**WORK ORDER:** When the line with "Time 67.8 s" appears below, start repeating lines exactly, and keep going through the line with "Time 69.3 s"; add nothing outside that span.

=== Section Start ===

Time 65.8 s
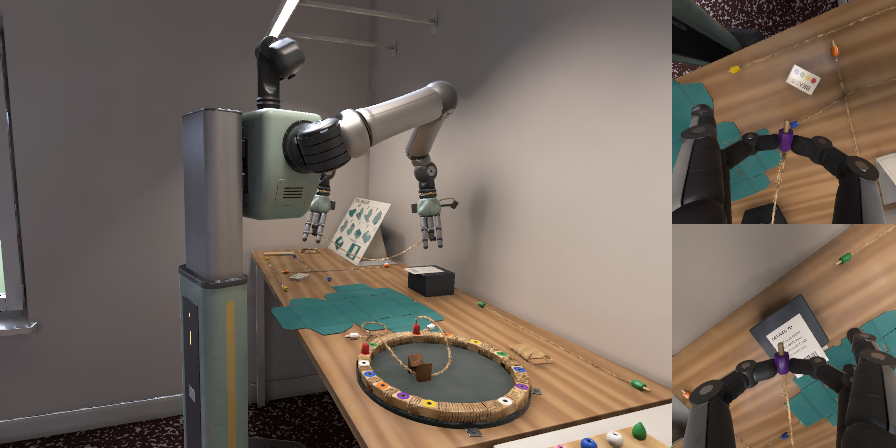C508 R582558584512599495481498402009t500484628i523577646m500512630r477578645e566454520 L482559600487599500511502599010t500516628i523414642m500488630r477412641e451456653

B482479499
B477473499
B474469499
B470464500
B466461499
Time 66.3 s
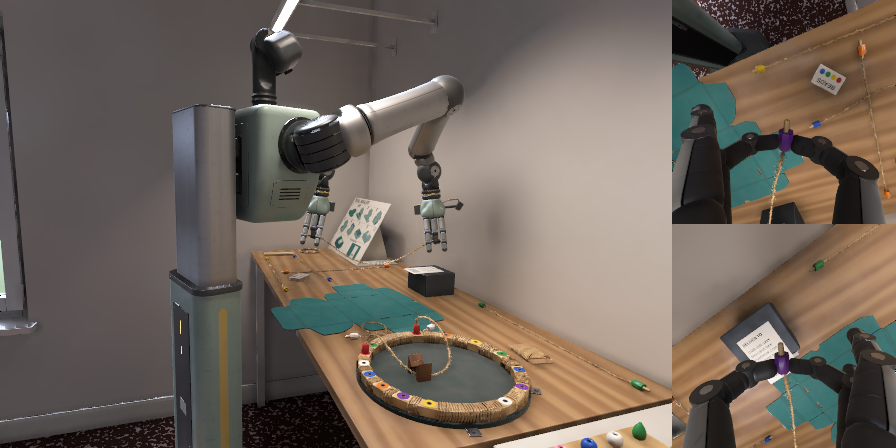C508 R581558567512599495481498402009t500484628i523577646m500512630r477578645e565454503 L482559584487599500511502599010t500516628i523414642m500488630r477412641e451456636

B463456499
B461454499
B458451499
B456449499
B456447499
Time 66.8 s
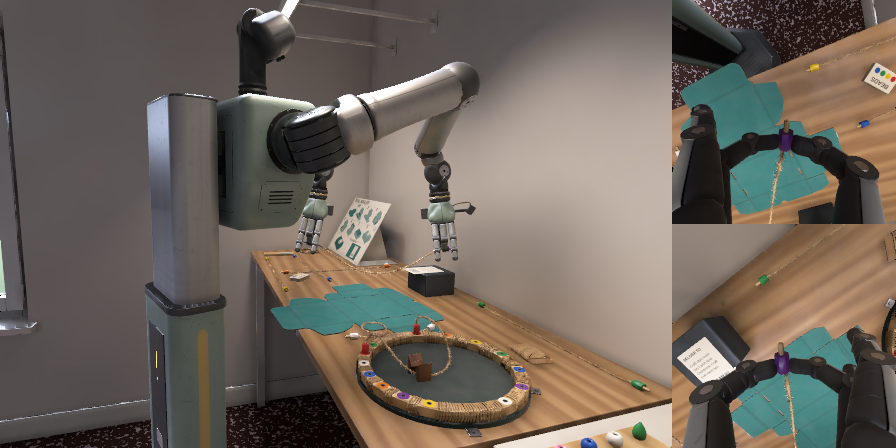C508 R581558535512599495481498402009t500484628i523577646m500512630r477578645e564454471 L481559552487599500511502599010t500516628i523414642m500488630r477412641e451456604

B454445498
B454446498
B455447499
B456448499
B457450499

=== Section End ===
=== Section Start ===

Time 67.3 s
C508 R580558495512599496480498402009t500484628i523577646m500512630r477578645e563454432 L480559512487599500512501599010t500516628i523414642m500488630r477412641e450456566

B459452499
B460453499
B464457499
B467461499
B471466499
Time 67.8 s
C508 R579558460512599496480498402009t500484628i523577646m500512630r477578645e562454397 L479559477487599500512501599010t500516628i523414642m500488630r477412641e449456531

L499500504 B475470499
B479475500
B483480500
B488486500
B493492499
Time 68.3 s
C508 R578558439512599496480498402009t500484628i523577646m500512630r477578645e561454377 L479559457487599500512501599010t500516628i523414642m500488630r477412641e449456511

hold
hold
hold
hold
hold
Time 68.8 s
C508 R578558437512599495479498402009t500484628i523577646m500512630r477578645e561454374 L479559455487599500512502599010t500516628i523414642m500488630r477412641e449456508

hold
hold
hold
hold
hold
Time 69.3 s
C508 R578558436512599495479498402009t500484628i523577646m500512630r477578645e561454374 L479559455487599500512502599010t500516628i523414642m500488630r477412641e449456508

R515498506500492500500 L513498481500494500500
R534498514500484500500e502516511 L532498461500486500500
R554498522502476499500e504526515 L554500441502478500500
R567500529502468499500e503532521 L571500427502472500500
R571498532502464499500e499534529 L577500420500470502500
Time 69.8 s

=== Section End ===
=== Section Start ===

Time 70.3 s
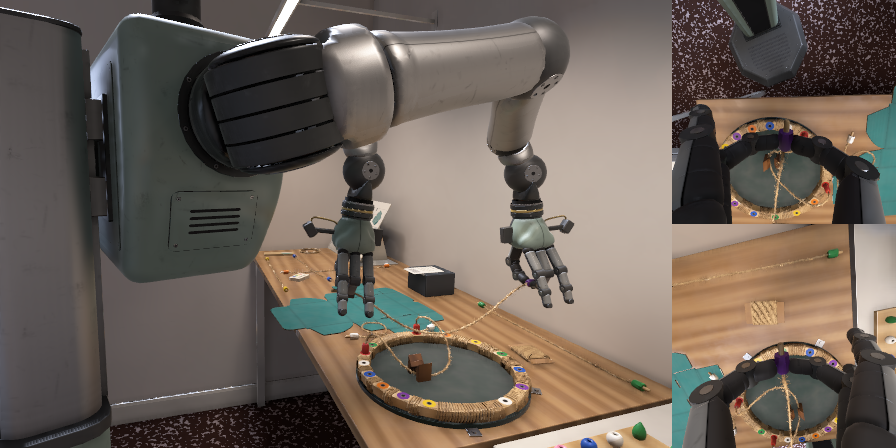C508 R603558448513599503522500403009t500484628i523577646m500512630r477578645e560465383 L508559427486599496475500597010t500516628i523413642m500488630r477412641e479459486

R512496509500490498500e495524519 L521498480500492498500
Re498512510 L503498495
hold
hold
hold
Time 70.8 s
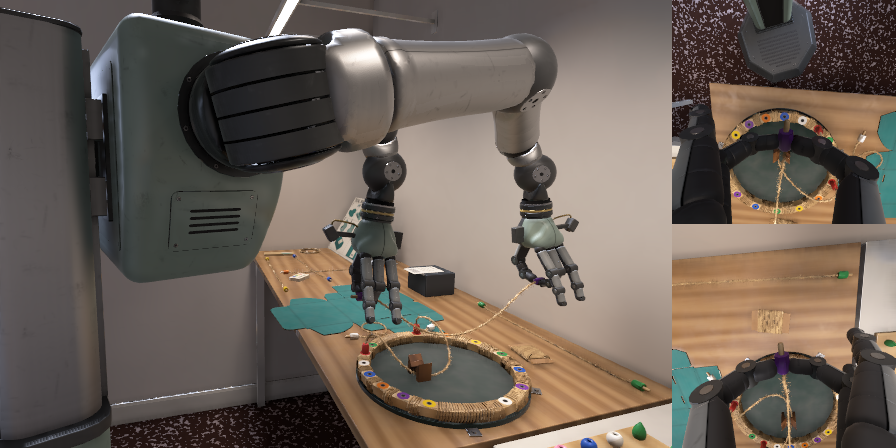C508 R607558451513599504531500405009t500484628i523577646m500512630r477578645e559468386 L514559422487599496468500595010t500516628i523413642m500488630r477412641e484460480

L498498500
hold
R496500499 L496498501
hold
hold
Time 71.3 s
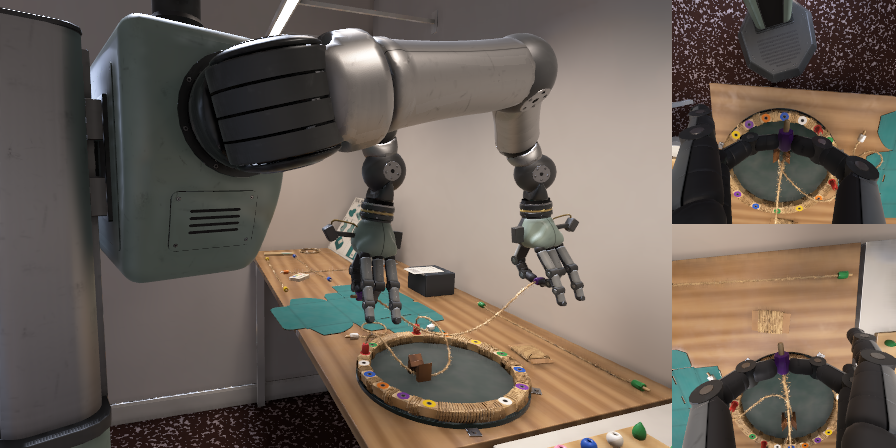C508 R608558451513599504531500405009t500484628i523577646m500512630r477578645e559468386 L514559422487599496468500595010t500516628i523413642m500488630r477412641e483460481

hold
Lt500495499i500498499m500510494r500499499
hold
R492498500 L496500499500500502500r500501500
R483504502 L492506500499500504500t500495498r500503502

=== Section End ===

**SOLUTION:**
Time 67.8 s
C508 R579558460512599496480498402009t500484628i523577646m500512630r477578645e562454397 L479559477487599500512501599010t500516628i523414642m500488630r477412641e449456531

L499500504 B475470499
B479475500
B483480500
B488486500
B493492499
Time 68.3 s
C508 R578558439512599496480498402009t500484628i523577646m500512630r477578645e561454377 L479559457487599500512501599010t500516628i523414642m500488630r477412641e449456511

hold
hold
hold
hold
hold
Time 68.8 s
C508 R578558437512599495479498402009t500484628i523577646m500512630r477578645e561454374 L479559455487599500512502599010t500516628i523414642m500488630r477412641e449456508

hold
hold
hold
hold
hold
Time 69.3 s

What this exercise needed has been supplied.